Abstract: SA-PO227
Plasmablastic Lymphoma Associated with IgD Lambda Light Chain Monoclonal Gammopathy and Severe AKI
Session Information
- Trainee Case Reports - V
October 27, 2018 | Location: Exhibit Hall, San Diego Convention Center
Abstract Time: 10:00 AM - 12:00 PM
Category: Trainee Case Reports
- 102 AKI: Clinical, Outcomes, and Trials
Authors
- Abramson, Matthew, New York Presbyterian, New York, New York, United States
- Glezerman, Ilya, Memorial Sloan Kettering Cancer Center, New York, New York, United States
Introduction
Light chain cast nephropathy is the most common pattern of acute kidney injury in patients with multiple myeloma, seen in up to 47.5% of cases. Free light chains (FLC) are freely filtered and undergo endocytosis by proximal tubular cells via apical receptors. When these receptors become saturated, the resultant load of urinary free FLC co-aggregate with uromodulin causing precipitation and obstruction of the distal tubules, and inducing an inflammatory response. Most cases result from a single plasma clone of multiple myeloma. 2% of myeloma cases are of the IgD variant; only 5 cases have been reported to cause light chain cast nephropathy, and none as a result of lymphoma. This report describes the first case of presumed IgD lambda light chain cast nephropathy due to plasmablastic lymphoma.
Case Description
74 year-old man status-post nephrectomy at age 2, history of diffuse large B cell lymphoma status post R-CHOP in 2016 attaining complete remission, recent biopsy of new perisplenic lymph node revealing plasmablastic lymphoma, who presented with anorexia and decreased urine output. Nephrology was consulted for acute kidney injury (AKI) with creatinine of 9.7mg/dL (baseline of 1.2mg/dL).

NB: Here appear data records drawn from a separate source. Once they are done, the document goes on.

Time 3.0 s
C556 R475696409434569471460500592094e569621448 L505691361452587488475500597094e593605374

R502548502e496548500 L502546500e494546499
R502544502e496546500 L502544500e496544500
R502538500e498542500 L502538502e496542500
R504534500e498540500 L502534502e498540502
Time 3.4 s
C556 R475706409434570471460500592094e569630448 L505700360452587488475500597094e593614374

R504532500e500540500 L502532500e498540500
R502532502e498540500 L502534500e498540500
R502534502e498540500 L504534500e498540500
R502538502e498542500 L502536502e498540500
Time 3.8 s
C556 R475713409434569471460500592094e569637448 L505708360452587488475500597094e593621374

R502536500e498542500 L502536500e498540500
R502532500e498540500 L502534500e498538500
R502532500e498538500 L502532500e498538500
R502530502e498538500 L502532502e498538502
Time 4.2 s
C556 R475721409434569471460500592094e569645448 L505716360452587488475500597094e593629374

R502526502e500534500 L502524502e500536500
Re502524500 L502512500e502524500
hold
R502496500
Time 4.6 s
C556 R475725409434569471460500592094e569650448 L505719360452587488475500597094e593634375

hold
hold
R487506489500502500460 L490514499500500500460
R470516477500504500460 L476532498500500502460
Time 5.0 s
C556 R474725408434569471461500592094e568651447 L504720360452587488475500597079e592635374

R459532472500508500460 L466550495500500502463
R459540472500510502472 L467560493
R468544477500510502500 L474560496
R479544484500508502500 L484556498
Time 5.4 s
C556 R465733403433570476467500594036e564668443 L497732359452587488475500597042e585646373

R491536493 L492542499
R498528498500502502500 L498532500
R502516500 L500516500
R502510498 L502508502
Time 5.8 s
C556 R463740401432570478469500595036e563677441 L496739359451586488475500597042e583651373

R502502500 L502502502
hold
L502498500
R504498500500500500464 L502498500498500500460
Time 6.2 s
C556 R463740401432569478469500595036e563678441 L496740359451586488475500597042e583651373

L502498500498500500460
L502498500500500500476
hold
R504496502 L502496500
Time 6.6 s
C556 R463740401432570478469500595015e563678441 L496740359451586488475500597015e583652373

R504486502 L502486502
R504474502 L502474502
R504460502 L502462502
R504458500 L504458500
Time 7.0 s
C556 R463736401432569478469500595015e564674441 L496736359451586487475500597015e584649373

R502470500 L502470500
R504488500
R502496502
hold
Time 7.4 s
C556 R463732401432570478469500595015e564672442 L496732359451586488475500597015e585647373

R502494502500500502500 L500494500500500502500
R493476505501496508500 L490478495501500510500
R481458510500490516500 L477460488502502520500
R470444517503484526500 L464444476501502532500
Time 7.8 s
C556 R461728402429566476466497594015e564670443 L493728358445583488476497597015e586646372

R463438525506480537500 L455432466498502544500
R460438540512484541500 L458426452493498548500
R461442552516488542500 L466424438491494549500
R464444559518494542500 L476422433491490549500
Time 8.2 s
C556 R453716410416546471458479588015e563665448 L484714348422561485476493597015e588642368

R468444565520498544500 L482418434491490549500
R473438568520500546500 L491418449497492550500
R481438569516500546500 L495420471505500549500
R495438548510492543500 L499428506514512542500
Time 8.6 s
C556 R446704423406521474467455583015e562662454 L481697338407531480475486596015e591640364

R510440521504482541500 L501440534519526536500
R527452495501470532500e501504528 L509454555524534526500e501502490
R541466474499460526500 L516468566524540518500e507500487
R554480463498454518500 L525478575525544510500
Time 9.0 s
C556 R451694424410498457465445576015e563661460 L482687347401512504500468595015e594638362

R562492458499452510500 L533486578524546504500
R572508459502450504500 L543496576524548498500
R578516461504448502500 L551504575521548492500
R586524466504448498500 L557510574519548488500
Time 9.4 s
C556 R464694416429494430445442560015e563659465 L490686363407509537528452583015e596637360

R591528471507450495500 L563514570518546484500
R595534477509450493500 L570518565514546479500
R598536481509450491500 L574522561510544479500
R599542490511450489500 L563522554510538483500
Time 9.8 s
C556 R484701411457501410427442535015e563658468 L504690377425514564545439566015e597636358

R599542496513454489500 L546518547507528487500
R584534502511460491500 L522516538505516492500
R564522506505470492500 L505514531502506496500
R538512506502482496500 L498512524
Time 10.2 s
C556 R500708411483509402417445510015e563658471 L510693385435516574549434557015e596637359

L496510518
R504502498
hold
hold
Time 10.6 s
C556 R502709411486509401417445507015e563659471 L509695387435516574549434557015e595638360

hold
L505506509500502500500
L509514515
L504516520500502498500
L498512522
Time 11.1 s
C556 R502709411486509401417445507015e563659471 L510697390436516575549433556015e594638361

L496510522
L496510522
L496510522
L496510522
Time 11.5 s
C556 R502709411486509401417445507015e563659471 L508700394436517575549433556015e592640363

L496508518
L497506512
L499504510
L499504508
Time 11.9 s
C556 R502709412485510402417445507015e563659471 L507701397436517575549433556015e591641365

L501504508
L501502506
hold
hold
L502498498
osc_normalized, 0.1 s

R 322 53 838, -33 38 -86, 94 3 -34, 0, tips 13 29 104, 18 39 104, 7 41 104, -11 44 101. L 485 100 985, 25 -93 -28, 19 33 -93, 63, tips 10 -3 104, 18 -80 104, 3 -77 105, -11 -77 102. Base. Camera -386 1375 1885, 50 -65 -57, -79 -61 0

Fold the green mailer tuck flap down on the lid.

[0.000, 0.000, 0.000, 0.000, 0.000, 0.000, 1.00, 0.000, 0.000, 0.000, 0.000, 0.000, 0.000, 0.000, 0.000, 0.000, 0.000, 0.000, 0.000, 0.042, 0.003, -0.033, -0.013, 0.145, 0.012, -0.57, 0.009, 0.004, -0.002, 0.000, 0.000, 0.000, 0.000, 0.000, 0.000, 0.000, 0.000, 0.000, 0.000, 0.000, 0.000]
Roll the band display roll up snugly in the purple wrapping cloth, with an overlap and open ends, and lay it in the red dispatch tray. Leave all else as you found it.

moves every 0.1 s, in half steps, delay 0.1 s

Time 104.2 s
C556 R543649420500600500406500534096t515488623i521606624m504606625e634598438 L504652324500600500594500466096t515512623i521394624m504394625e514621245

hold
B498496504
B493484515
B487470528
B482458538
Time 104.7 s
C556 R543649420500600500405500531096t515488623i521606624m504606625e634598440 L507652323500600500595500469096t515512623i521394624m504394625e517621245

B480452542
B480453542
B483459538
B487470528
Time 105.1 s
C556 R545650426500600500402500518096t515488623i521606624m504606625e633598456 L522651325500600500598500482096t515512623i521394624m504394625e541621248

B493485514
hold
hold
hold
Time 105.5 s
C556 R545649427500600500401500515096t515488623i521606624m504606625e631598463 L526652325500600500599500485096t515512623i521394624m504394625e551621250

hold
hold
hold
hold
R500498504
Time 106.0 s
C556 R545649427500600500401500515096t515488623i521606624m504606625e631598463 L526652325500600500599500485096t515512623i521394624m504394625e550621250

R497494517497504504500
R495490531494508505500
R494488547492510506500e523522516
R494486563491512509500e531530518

He was found to have an IgD monoclonal gammopathy (1.4 g/dL), increasing serum lambda light chains (from 91mg/dL 3 weeks prior to 624mg/dL), and a kappa:lambda ratio of <0.01. 24-hour urine protein was 2.39g with M-spike of 1.65g and urinary immune-fixation positive for IgD lambda light chains. There was no obstruction on renal ultrasound. Bone marrow biopsy showed 0.2% lambda restricted clone, but no plasmacytosis. Although kidney biopsy was not obtained, the presumed diagnosis was IgD lambda light chain cast nephropathy. He was given intravenous hydration followed by cyclophosphamide, bortezomib, and dexamethasone. Serum creatinine improved rapidly to 3.1 mg/dL, serum lambda FLC improved to 40 mg/dL over the following week and patient was discharged home.
Discussion
Our patient developed severe AKI in the setting of IgD lambda FLC gammopathy likely leading to the development of cast nephropathy. Multiple myeloma literature reports up to 80% chance of renal recovery in patients with 60% reduction of serum FLC by 21 days. This patient had a similar remarkable response to standard myeloma therapy although his underlying pathology was plasmablastic lymphoma.